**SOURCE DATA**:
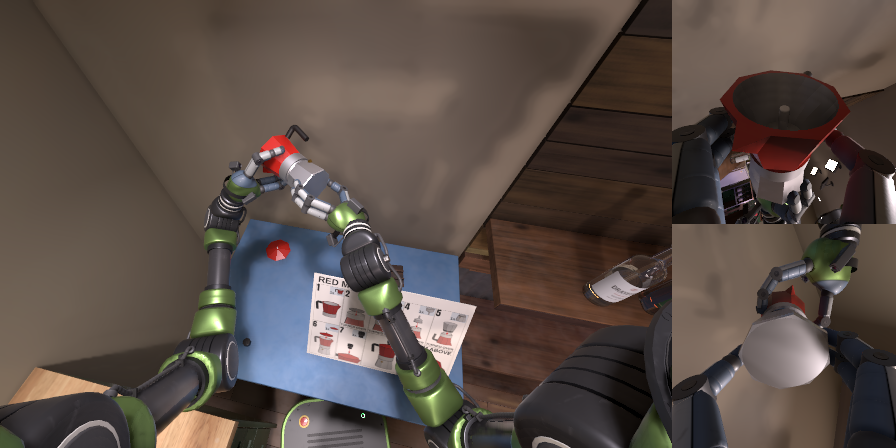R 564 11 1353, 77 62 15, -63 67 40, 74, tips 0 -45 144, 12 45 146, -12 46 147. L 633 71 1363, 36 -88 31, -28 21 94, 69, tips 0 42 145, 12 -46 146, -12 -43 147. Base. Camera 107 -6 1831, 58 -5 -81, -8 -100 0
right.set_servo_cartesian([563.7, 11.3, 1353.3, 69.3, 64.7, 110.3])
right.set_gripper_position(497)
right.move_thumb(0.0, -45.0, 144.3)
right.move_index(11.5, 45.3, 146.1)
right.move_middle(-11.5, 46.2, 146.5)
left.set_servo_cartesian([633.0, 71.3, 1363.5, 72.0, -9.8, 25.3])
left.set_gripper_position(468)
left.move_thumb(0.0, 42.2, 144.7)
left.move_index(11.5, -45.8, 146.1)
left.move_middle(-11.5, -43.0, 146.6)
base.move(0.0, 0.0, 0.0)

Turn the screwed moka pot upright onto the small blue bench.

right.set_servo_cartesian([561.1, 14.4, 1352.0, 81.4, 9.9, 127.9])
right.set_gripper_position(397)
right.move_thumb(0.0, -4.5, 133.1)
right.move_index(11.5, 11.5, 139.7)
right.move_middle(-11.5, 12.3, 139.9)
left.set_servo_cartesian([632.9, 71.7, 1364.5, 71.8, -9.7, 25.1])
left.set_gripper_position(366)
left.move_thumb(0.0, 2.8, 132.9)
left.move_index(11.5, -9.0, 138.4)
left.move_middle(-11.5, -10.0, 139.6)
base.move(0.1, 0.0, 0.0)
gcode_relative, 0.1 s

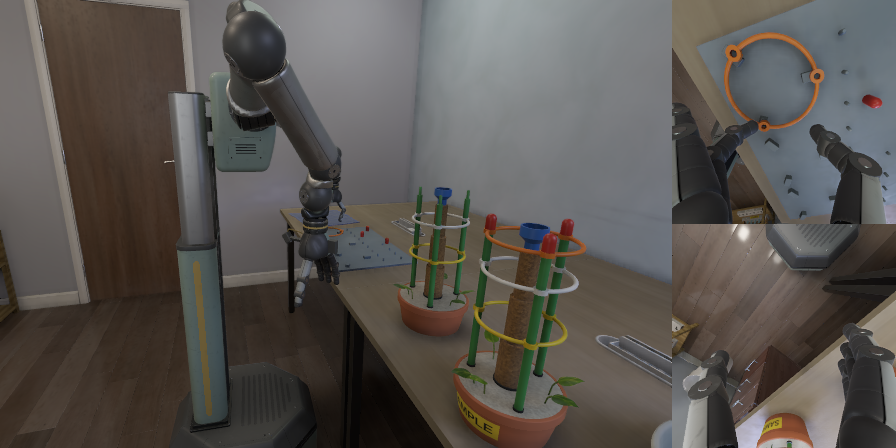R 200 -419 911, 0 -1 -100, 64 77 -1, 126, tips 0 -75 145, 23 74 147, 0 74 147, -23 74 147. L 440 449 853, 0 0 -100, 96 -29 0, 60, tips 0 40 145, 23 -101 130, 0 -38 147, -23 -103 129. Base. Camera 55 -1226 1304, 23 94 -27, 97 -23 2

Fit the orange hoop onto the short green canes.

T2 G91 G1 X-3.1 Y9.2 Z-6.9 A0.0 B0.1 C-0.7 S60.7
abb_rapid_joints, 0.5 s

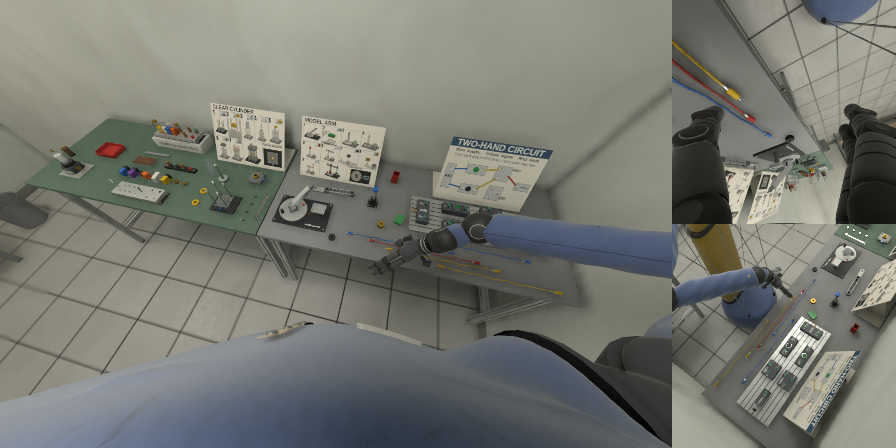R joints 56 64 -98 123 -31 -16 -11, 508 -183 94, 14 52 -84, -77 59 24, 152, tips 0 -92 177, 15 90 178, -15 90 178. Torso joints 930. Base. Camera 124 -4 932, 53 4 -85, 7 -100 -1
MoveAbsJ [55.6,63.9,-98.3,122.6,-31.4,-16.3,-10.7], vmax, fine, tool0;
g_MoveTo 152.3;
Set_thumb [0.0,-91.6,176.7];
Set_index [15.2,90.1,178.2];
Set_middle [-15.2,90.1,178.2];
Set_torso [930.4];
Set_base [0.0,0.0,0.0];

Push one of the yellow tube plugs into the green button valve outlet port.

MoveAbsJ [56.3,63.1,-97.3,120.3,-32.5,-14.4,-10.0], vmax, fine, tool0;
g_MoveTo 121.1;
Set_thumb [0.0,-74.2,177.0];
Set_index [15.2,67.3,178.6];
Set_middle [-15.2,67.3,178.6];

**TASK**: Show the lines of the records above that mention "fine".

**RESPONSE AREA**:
MoveAbsJ [55.6,63.9,-98.3,122.6,-31.4,-16.3,-10.7], vmax, fine, tool0;
MoveAbsJ [56.3,63.1,-97.3,120.3,-32.5,-14.4,-10.0], vmax, fine, tool0;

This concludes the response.